If you're early in your career, the landscape has shifted, and it's worth thinking about what that means for you. Here's the uncomfortable truth: a lot of what junior developers traditionally did (writing straightforward CRUD endpoints, building simple components, fixing well-scoped bugs) is exactly the kind of work AI handles best. These were the tasks that got you your first job and helped you learn the ropes. That entry point is narrowing, and the bar for what makes a junior developer valuable is shifting fast. I dont pretend I've got it all sorted out, but I think I can come in with a few tips to help!

Ask yourself: what can I bring that an AI can't?

AI can write code. It can write it fast, and often it can write it well. So the question becomes: what's your edge? The answer lies in everything around the code: understanding the problem, communicating with stakeholders, making judgment calls under uncertainty, and building trust with your team.

Soft skills matter more than ever

Communication, collaboration, empathy, the ability to navigate ambiguity. These have always been important, but they're becoming the primary differentiator. The developer who can translate a vague business need into a clear technical plan is more valuable than the one who can write a perfect algorithm from memory.

Be proactive

The era of waiting for a senior to hand you a ticket, working on it, and waiting for the next one is over. Take initiative. Propose improvements. Identify problems before they're assigned to you. AI has compressed the execution cycle, which means the bottleneck has shifted from "can you build it?" to "do you know what to build and why?"

Use AI to go deeper, not just faster

It's tempting to use AI purely as an accelerator. get the code out the door quicker, move on. But the real leverage is in using it as a learning tool. Ask it to explain why it made certain choices. Ask it to show you alternatives. Use it to explore areas you wouldn't have had time to explore otherwise.

Challenge senior decisions

This might feel uncomfortable, but it's important. AI gives you access to information and perspectives that used to require years of experience to accumulate. Use that to have informed opinions. Go deeper into your subjects. In a healthy work environment, a well-reasoned challenge from a junior developer is a sign of growth, not insubordination.

What to avoid

But there's a tension here I want to be honest about: if you use AI to skip the struggle phase entirely, will you develop the intuition needed to review AI output effectively? I don't think the answer is to avoid AI. That is not an option anymore. But I do think you need to be intentional about when you let the tool do the work and when you push through the difficulty yourself. The struggle isn't the point, but the understanding that comes from it is.

Key Takeaways

If you take one thing from this post, let it be this: AI changes how you work, not whether you need to think.
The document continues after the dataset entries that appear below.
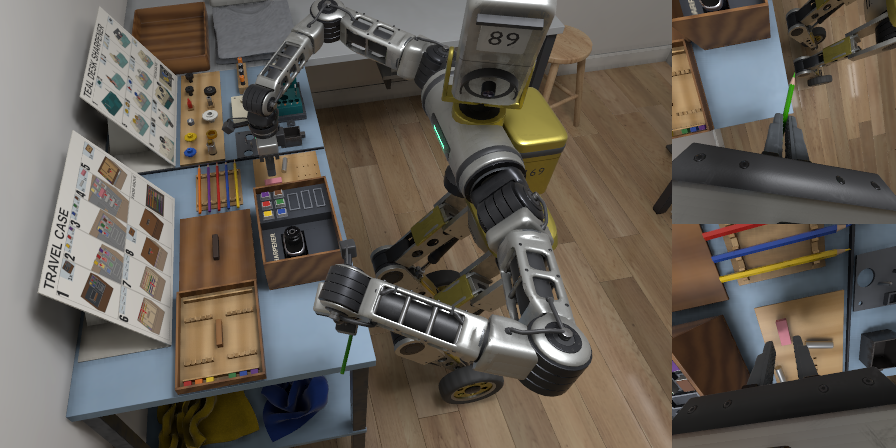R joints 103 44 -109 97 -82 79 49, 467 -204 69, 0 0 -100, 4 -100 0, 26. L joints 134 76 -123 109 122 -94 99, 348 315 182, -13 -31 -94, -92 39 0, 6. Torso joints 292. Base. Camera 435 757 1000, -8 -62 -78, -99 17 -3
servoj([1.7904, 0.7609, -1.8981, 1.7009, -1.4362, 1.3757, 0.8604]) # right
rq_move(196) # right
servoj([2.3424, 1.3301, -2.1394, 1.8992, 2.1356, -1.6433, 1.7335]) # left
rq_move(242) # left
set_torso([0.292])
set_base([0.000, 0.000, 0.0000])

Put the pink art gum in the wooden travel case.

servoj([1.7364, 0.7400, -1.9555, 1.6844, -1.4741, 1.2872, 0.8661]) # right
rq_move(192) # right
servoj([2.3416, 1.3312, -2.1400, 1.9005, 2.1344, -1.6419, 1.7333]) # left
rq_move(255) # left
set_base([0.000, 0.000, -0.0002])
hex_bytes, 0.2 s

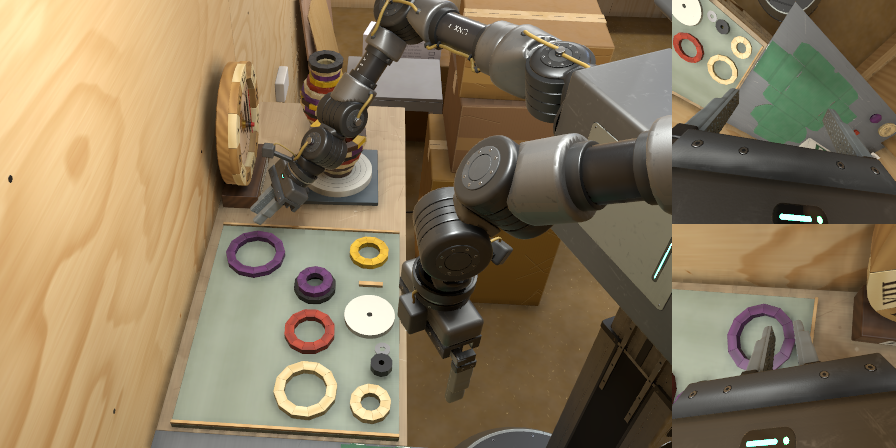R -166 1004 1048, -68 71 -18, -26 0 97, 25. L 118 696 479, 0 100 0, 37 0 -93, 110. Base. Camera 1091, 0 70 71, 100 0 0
Here's what I'd recommend, regardless of your experience level:

  1. Review AI output like you'd review a colleague's PR. Never merge what you don't understand.
  2. Write tests before you generate code. They're your specification and your safety net.
  3. Invest the time you save into thinking. Specs, architecture, business logic: that's where your value compounds.
  4. Refactor more often. The cost of doing things right has dropped dramatically. Use that.
  5. Stay curious. Read the docs, understand the why, and keep building foundational skills even when the tools make it easy to skip.

Where this is heading

I started my career believing that writing code was the craft. I still believe that! But I've come to understand "writing code" more broadly. It includes knowing what to build, why to build it, and how to verify it's right. I let go off the act of typing characters into an editor, to fully focus on what matters: The thinking behind it.

AI hasn't replaced me (yet). It has compressed the parts of my job that were mechanical and expanded the parts that require judgment. I spend less time fighting syntax and more time understanding systems. Less time on boilerplate and more time on architecture. Less time alone with my editor and more time with my team.

I don't know exactly where this goes. But I know that the developers who will thrive are the ones who treat AI as a shift in how they work, not a replacement for what they do.